Evaluations
Evaluations in railtracks are a useful tool to analyze, aggregate, and finally visualize agent runs invoked previously. Sessions are automatically stored in .railtracks/data/sessions, so evaluations can be run at any time after invoking your agent.
Evaluation Definition
import railtracks as rt
from railtracks import evaluations as evals
# load the data
data = evals.extract_agent_data_points(".railtracks/data/sessions/")
# Default Evaluators
t_evaluator = evals.ToolUseEvaluator()
llm_evaluator = evals.LLMInferenceEvaluator()
# Configurable Evaluators
judge_evaluator = evals.JudgeEvaluator(
llm=rt.llm.OpenAILLM(model_name="gpt-5.2"),
metrics=[
evals.metrics.Categorical(
name="Helpfulness",
description=(
"How helpful was the agent's response in addressing "

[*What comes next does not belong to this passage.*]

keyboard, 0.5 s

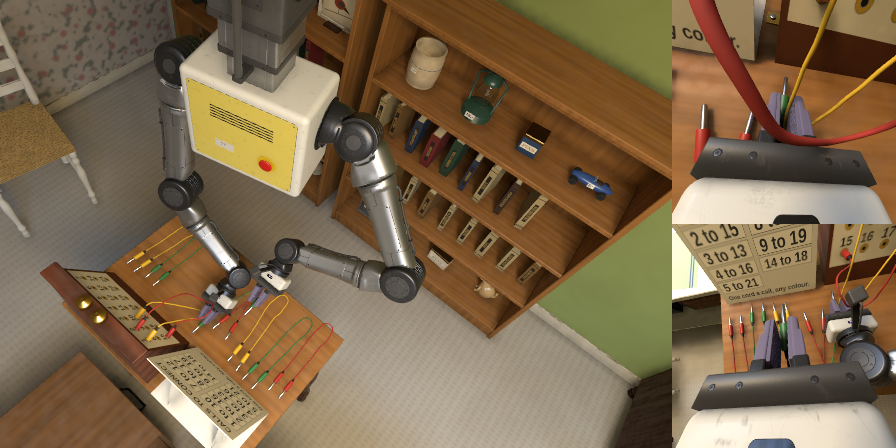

"the user's query or completing the task? Consider "
"factors such as relevance, accuracy, and completeness."
),
categories=["Not Helpful", "Somewhat Helpful", "Very Helpful"],
),
evals.metrics.Categorical(
name="Efficiency",
description=(
"How efficiently did the agent complete the task? "
"Consider factors such as speed, resource usage, "
"and overall effectiveness."
),
categories=["Not Efficient", "Somewhat Efficient", "Very Efficient"],
),
],
reasoning=True,
)
results = evals.evaluate(
data=data,
evaluators=[t_evaluator, llm_evaluator, judge_evaluator],
)
As long as you have previously run an agent using railtracks, the script above will then prompt you with:
Multiple agents found in the data:
0: WebsearchAgent -> 5 data points
1: FinanceAgent -> 5 data points
Select agent index(es) (comma-separated), or -1 to evaluate all:
Upon selection, the results of the evaluation are automatically saved to your .railtracks/data/evaluations folder. You can subsequently use the railtracks viz command to look and analyze the results.